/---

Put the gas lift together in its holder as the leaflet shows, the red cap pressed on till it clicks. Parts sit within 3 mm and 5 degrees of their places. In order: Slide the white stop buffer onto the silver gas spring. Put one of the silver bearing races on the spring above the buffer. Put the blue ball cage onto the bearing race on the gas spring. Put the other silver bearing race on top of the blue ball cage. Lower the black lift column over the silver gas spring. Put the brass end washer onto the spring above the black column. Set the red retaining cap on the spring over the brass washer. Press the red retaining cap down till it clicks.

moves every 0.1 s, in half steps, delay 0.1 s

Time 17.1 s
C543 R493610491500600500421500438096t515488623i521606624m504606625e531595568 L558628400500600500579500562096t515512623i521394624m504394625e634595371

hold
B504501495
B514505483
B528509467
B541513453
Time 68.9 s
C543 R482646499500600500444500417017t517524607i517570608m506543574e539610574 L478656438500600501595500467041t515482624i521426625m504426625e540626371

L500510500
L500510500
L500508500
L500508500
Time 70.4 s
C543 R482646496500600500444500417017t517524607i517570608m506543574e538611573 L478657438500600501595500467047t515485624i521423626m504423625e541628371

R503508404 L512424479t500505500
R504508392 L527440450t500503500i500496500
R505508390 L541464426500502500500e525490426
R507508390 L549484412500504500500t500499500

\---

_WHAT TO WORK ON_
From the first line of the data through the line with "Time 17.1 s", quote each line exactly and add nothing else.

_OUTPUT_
Put the gas lift together in its holder as the leaflet shows, the red cap pressed on till it clicks. Parts sit within 3 mm and 5 degrees of their places. In order: Slide the white stop buffer onto the silver gas spring. Put one of the silver bearing races on the spring above the buffer. Put the blue ball cage onto the bearing race on the gas spring. Put the other silver bearing race on top of the blue ball cage. Lower the black lift column over the silver gas spring. Put the brass end washer onto the spring above the black column. Set the red retaining cap on the spring over the brass washer. Press the red retaining cap down till it clicks.

moves every 0.1 s, in half steps, delay 0.1 s

Time 17.1 s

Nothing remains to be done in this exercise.